Some authors argue that client factors account for 30% of variance in outcomes. That represents a greater association to psychotherapy outcome than therapist effects and therapeutic techniques combined. In this part of the Handbook chapter on client factors, Bohart and Wade discuss client attachment. Bowlby found that attachment relationships were important and were different from other relationships. Attachment figures confer a sense of security and safety to infants that allow children to explore their environment and experience the self. Attachment patterns that develop in childhood tend to be stable throughout the lifespan, but attachment style can change with positive (i.e., psychotherapy, romantic relationships) and negative (i.e., traumatic events) experiences. Attachment security is associated with adaptive affect regulation, positive view of self and others, and reflective functioning that is related to mentalizing. Attachment anxiety is associated with maladaptive up-regulation of emotions, positive view of others but negative view of self, and reduced reflective functioning likely due to preoccupation with relationships and emotion dysregulation. Attachment avoidance is associated with maladaptive down-regulation of emotions, negative view of others and positive view of self (or negative view of others and negative view of self in the case of fearful avoidant attachment), and limited reflective functioning due to dismissing of emotions and relationships. There are also disorganized attachment states related to traumatic events. Those with attachment avoidance tend to be distrustful and less likely to seek psychotherapy. A meta-analysis by Levy and colleagues (2011) of 19 studies including 1467 clients found that attachment security was associated with good psychotherapy outcomes and attachment anxiety was negatively associated with good outcomes.

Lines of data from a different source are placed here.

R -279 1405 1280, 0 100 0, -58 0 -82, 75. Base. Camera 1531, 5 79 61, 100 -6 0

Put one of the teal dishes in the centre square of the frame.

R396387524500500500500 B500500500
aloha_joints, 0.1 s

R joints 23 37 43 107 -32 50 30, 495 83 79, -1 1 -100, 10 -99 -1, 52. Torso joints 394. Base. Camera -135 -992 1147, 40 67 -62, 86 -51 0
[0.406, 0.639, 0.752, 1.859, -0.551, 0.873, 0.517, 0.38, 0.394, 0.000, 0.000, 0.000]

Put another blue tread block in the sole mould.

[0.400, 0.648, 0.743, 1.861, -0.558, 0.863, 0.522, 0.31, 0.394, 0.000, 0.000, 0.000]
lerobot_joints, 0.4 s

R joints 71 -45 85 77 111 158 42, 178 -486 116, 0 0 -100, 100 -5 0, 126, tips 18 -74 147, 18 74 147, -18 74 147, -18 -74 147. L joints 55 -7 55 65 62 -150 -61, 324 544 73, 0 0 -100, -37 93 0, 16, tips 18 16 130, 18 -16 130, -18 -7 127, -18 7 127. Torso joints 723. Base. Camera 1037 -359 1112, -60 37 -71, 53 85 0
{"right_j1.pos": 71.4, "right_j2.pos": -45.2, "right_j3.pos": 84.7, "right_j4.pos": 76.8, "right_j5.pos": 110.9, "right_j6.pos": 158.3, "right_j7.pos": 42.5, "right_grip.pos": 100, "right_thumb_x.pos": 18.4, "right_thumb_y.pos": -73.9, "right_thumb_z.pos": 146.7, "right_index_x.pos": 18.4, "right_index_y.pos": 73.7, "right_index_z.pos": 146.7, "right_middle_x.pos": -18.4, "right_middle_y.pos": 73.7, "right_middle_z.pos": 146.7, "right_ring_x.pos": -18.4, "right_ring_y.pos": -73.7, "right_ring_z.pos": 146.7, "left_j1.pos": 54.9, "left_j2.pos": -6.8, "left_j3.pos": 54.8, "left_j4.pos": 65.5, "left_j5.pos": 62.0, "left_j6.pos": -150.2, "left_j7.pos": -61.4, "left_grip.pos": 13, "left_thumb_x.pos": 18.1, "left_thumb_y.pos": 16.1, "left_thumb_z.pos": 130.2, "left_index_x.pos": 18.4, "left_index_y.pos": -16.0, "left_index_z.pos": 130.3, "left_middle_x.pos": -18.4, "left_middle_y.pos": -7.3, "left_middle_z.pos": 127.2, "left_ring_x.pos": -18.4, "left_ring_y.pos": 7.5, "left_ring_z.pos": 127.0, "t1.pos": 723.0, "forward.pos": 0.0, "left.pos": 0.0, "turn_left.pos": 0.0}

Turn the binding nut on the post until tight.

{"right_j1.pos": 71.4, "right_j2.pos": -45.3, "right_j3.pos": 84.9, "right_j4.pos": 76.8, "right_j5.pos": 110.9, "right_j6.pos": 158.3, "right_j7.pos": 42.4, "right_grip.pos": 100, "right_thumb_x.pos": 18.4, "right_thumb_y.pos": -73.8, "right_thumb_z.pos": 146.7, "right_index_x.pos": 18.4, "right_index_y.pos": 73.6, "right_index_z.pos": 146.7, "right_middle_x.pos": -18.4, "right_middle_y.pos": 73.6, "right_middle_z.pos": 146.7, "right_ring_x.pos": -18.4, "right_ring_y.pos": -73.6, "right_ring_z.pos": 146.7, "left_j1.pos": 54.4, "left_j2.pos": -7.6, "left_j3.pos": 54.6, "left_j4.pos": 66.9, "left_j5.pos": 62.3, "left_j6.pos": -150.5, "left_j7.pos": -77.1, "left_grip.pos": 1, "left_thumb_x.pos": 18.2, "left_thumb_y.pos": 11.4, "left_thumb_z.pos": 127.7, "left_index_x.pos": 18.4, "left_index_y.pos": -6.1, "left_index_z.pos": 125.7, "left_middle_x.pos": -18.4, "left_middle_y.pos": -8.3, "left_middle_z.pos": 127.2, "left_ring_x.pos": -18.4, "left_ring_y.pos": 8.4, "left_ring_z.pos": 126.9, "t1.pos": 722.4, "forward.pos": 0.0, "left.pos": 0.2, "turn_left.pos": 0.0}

No relationship was found for attachment avoidance and outcomes. Diener and Monroe (2011) conducted a separate meta analysis on attachment and therapeutic alliance which included 17 studies with 886 clients. They found that clients with secure attachments had better alliances with their therapist and those with insecure attachments (anxious or avoidant) had weaker alliances.
Practice Implications
The research is clear that client attachment style influences how clients enter therapy, engage with the therapist, and experience outcomes. Attachment style likely affects specific therapy behaviors like self-disclosure and amount of exploration. In his book Attachment and Psychotherapy, David Wallin (2007) translates attachment theory into a framework for adult psychotherapy by tailoring interventions to specific attachment styles. For example, clients with greater attachment anxiety may do better in psychotherapy when the therapist: helps with down regulation of client emotional experiences, behaves in a way that does not evoke client fears of abandonment or loss, and helps clients improve reflective functioning by encouraging a thoughtful appraisal of their behaviors. On the other hand clients with greater attachment avoidance may require a therapist who: slowly introduces the client to greater attention to emotional experiences, does not demand too much from the client in terms of closeness in therapy at the outset, and encourages reflective functioning by helping the client understand the association between defensive avoidance of affect and relationship problems.